Tecnologico de Monterrey, Escuela de Medicina y Ciencias de la Salud, Monterrey, Nuevo Leon, 64710, Mexico.
The Vivian L. Smith Department of Neurosurgery, McGovern Medical School, The University of Texas Health Science Center at Houston, Houston, TX, 77030, USA.
BMC Genomics. 2024 May 6;25(1):444. doi: 10.1186/s12864-024-10364-5.
Normalization is a critical step in the analysis of single-cell RNA-sequencing (scRNA-seq) datasets. Its main goal is to make gene counts comparable within and between cells. To do so, normalization methods must account for technical and biological variability. Numerous normalization methods have been developed addressing different sources of dispersion and making specific assumptions about the count data.
The selection of a normalization method has a direct impact on downstream analysis, for example differential gene expression and cluster identification. Thus, the objective of this review is to guide the reader in making an informed decision on the most appropriate normalization method to use. To this aim, we first give an overview of the different single cell sequencing platforms and methods commonly used including isolation and library preparation protocols. Next, we discuss the inherent sources of variability of scRNA-seq datasets. We describe the categories of normalization methods and include examples of each. We also delineate imputation and batch-effect correction methods. Furthermore, we describe data-driven metrics commonly used to evaluate the performance of normalization methods. We also discuss common scRNA-seq methods and toolkits used for integrated data analysis.
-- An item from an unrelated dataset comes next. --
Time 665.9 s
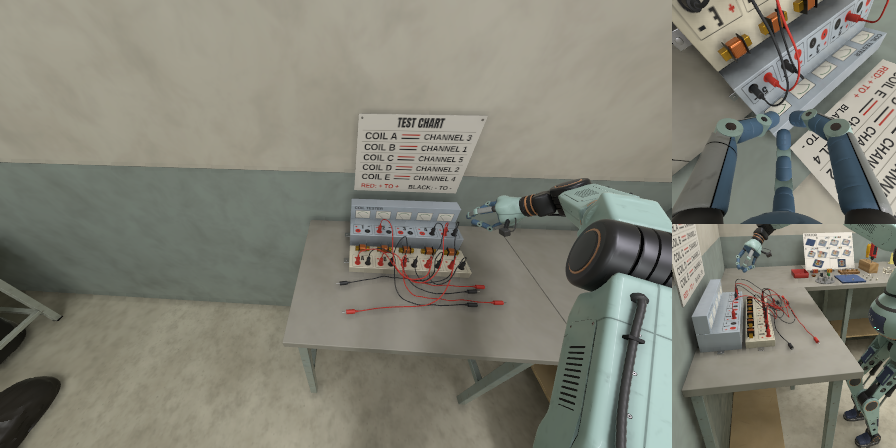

According to the correction performed, normalization methods can be broadly classified as within and between-sample algorithms. Moreover, with respect to the mathematical model used, normalization methods can further be classified into: global scaling methods, generalized linear models, mixed methods, and machine learning-based methods. Each of these methods depict pros and cons and make different statistical assumptions. However, there is no better performing normalization method. Instead, metrics such as silhouette width, K-nearest neighbor batch-effect test, or Highly Variable Genes are recommended to assess the performance of normalization methods.
归一化是单细胞 RNA 测序(scRNA-seq)数据分析的关键步骤。其主要目标是使细胞内和细胞间的基因计数具有可比性。为此,归一化方法必须考虑技术和生物学变异性。已经开发了许多归一化方法来解决不同的分散源,并对计数数据做出特定假设。
归一化方法的选择对下游分析有直接影响,例如差异基因表达和聚类识别。因此,本综述的目的是指导读者就使用最合适的归一化方法做出明智的决定。为此,我们首先概述了不同的单细胞测序平台和常用的方法,包括分离和文库制备方案。接下来,我们讨论了 scRNA-seq 数据集固有的变异性来源。我们描述了归一化方法的类别,并包括每种方法的示例。我们还划定了插补和批次效应校正方法。此外,我们描述了常用的数据驱动指标来评估归一化方法的性能。我们还讨论了用于集成数据分析的常见 scRNA-seq 方法和工具包。
根据所执行的校正,归一化方法可以大致分为样本内和样本间算法。此外,根据所使用的数学模型,归一化方法可以进一步分为:全局缩放方法、广义线性模型、混合方法和基于机器学习的方法。这些方法中的每一种都有其优点和缺点,并做出不同的统计假设。然而,没有一种归一化方法表现更好。相反,建议使用轮廓宽度、K-最近邻批效应测试或高度可变基因等指标来评估归一化方法的性能。